The process inevitably involves a call to the bank or the stockbroker for some missing 1099 (which will absolutely show up the day after I get the taxes done.) Today the stockbroker informed me that in order to send me the confidential info via email, they would need to first send me an invite of sorts, to an online site where I must devise a super secret password, then go back, after said password is accepted- just wait- and plug it into the online site that asks for the secret word.

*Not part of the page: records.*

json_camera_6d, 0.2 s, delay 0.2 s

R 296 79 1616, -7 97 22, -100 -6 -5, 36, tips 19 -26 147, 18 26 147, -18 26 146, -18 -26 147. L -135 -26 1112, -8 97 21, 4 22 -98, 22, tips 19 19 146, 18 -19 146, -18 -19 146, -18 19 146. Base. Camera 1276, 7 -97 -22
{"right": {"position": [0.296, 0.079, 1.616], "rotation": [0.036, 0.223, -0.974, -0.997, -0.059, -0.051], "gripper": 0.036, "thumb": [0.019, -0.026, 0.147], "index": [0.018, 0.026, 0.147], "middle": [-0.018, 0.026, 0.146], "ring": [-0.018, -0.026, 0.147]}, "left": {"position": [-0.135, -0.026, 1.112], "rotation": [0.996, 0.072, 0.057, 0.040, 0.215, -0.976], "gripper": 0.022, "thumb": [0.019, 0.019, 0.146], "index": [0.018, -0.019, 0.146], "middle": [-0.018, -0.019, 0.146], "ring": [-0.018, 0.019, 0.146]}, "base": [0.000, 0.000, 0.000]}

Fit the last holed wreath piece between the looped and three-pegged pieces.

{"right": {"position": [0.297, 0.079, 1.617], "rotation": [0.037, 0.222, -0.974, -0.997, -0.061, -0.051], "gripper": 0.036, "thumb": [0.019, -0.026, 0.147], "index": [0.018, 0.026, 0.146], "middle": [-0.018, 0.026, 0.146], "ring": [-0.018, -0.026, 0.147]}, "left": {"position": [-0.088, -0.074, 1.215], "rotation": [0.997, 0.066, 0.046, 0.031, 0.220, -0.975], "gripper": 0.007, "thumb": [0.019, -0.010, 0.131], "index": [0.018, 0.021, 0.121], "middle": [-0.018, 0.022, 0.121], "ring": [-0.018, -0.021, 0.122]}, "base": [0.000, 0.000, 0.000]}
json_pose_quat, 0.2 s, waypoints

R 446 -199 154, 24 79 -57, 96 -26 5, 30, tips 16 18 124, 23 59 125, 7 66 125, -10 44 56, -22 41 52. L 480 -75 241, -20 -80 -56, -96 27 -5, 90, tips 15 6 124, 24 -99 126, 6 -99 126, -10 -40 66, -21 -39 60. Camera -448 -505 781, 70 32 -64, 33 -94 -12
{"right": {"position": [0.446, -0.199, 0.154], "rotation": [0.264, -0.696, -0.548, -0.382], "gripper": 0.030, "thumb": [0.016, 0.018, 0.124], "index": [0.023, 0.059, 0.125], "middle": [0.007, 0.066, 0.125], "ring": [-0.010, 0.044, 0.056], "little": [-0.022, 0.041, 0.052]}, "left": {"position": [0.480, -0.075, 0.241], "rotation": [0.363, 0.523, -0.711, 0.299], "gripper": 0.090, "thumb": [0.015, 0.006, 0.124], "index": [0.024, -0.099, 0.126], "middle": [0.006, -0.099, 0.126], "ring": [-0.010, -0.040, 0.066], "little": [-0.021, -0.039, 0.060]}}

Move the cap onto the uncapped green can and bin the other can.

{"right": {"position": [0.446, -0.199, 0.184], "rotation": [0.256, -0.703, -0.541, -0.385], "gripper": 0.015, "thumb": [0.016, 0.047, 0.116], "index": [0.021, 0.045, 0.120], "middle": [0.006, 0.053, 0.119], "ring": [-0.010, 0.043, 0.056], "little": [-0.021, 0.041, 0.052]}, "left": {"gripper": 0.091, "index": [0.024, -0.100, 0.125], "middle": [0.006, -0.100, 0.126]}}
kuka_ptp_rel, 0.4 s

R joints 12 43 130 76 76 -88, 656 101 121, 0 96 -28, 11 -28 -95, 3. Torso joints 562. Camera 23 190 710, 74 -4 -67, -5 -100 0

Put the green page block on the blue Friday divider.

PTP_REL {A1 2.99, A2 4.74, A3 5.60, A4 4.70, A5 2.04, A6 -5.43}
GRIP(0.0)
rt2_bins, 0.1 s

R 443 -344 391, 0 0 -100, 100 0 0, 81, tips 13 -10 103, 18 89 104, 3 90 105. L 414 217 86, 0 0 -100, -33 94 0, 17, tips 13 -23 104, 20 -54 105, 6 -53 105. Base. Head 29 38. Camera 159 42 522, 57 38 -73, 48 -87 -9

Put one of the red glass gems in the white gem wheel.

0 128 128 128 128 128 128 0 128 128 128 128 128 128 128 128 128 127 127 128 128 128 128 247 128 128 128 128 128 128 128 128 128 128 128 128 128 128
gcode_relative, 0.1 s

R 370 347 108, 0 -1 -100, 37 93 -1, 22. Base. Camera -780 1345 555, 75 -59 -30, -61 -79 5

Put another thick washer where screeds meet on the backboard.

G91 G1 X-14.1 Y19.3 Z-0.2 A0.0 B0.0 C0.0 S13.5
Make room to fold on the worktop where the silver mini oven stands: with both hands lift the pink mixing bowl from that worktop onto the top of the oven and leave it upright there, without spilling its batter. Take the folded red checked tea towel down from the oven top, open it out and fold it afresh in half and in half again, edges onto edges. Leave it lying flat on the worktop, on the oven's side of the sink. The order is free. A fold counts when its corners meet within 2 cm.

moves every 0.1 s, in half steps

Alrighty then. I found the place for the super secret password construction. I imagined as a 30 year former teacher and a current aspiring writer that I would breeze through that baby, get my info, and move on to the next tax
There were 8 steps to creating a "successful" password. Most were the usual mandates:
- you MUST have at least 8 characters
- you MUST have at least one numeral
- you MUST have at least one lower case letter and one upper case letter.
- You MUST have one non-alphanumeric character.
The teacher in me said: break the word apart and figure it out...alpha sounds like alphabet so maybe it means letters and numeric refers to numbers.
So are they telling me I have to include something that isn't a letter or a number?
What do I have to do, create a cypher or a new language in order to get my financial statement?????
The only thing left on my keyboard beside the TAB, CAPS LOCK, SHIFT, and ENTER buttons were the asterisk, ampersand, parentheses and the like. It seems to me that we're always being reminded to leave out symbols like dashes, dollar signs, and percent signs. Now someone is refusing to give me access to my own account unless I stick in some kind of squiggle?
Well, here's what I think about that ^#&**@# !!!
Of course, it took me 10 minutes of trying a wide variety of passwords until I happened upon the stick-in-a-squiggle idea. Then it only took three minutes to get the actual info I needed, and that included the printing time. Sheesh! Some things just drive me crazy!
There's the PIN for the ATM, and the phone, if you want to protect information and numbers from prying eyes. Then there's the user-name and password to sign in to some email accounts or web sites. And then just when you think you can remember all those- unless you use the same on for everything with is a very big NO-NO we're told, you are treated to secure emails leading to secure sites that need secure super secret passwords that are multi-syllabic, ancient language-based, having no sequential numbers or letters in them and need NON-ALPHANUMERIC CHARACTERS!